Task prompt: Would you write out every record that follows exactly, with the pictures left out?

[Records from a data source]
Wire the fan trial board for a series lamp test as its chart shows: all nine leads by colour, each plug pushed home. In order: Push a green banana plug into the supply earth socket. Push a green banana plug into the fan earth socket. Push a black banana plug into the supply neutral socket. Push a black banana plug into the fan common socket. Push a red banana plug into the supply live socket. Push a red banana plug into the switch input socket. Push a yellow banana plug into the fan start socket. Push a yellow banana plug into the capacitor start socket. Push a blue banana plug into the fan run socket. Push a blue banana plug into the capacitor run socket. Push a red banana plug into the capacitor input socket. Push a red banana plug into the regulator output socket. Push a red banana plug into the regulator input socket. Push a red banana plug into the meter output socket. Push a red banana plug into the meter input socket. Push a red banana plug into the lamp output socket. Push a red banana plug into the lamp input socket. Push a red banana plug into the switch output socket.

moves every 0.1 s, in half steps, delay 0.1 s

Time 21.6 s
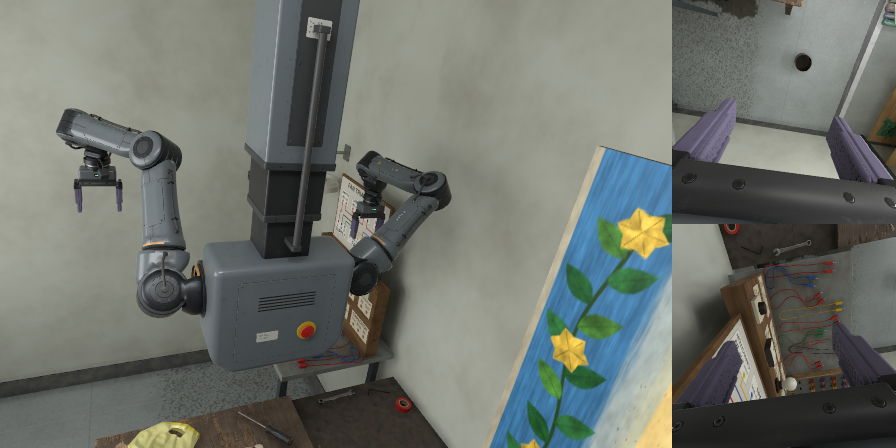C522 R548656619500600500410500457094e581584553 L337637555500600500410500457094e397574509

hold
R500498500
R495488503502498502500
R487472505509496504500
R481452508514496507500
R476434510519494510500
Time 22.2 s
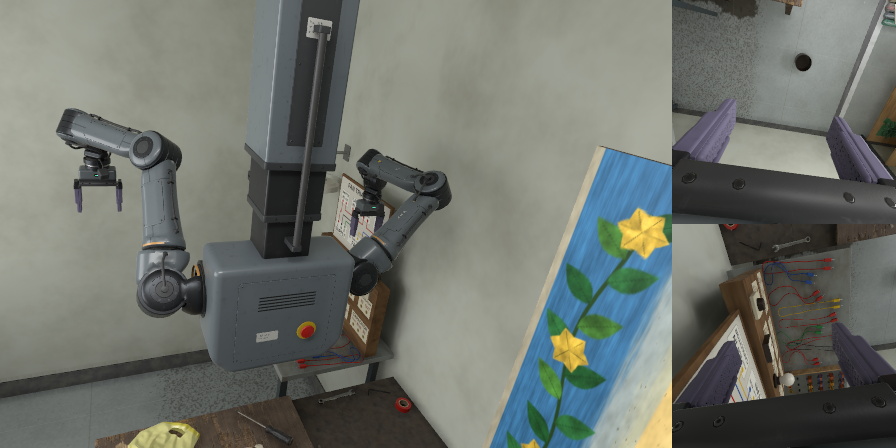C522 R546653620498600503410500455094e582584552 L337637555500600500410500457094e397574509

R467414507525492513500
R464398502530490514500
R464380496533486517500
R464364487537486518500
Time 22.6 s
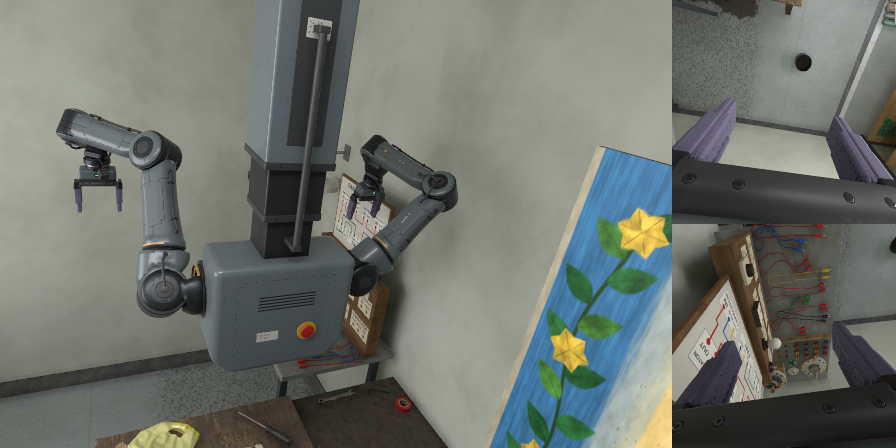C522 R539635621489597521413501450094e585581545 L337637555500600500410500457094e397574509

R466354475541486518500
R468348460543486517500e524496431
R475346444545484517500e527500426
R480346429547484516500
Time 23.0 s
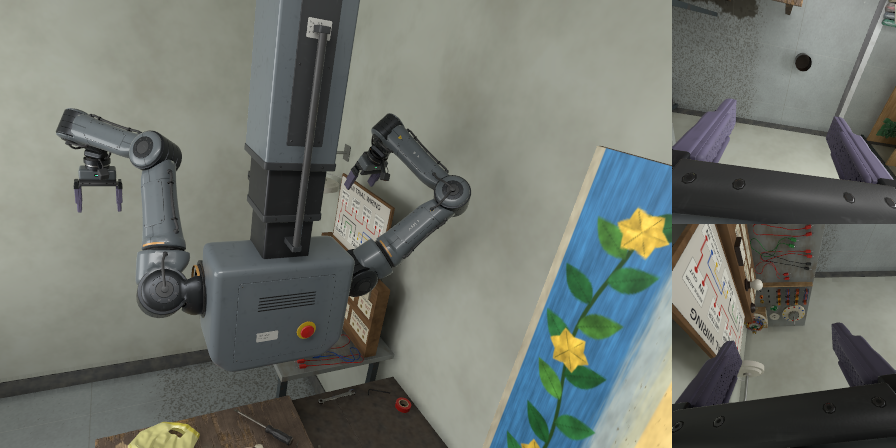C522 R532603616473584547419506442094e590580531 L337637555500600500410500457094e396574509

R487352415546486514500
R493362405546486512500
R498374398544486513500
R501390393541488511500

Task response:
Wire the fan trial board for a series lamp test as its chart shows: all nine leads by colour, each plug pushed home. In order: Push a green banana plug into the supply earth socket. Push a green banana plug into the fan earth socket. Push a black banana plug into the supply neutral socket. Push a black banana plug into the fan common socket. Push a red banana plug into the supply live socket. Push a red banana plug into the switch input socket. Push a yellow banana plug into the fan start socket. Push a yellow banana plug into the capacitor start socket. Push a blue banana plug into the fan run socket. Push a blue banana plug into the capacitor run socket. Push a red banana plug into the capacitor input socket. Push a red banana plug into the regulator output socket. Push a red banana plug into the regulator input socket. Push a red banana plug into the meter output socket. Push a red banana plug into the meter input socket. Push a red banana plug into the lamp output socket. Push a red banana plug into the lamp input socket. Push a red banana plug into the switch output socket.

moves every 0.1 s, in half steps, delay 0.1 s

Time 21.6 s
C522 R548656619500600500410500457094e581584553 L337637555500600500410500457094e397574509

hold
R500498500
R495488503502498502500
R487472505509496504500
R481452508514496507500
R476434510519494510500
Time 22.2 s
C522 R546653620498600503410500455094e582584552 L337637555500600500410500457094e397574509

R467414507525492513500
R464398502530490514500
R464380496533486517500
R464364487537486518500
Time 22.6 s
C522 R539635621489597521413501450094e585581545 L337637555500600500410500457094e397574509

R466354475541486518500
R468348460543486517500e524496431
R475346444545484517500e527500426
R480346429547484516500
Time 23.0 s
C522 R532603616473584547419506442094e590580531 L337637555500600500410500457094e396574509

R487352415546486514500
R493362405546486512500
R498374398544486513500
R501390393541488511500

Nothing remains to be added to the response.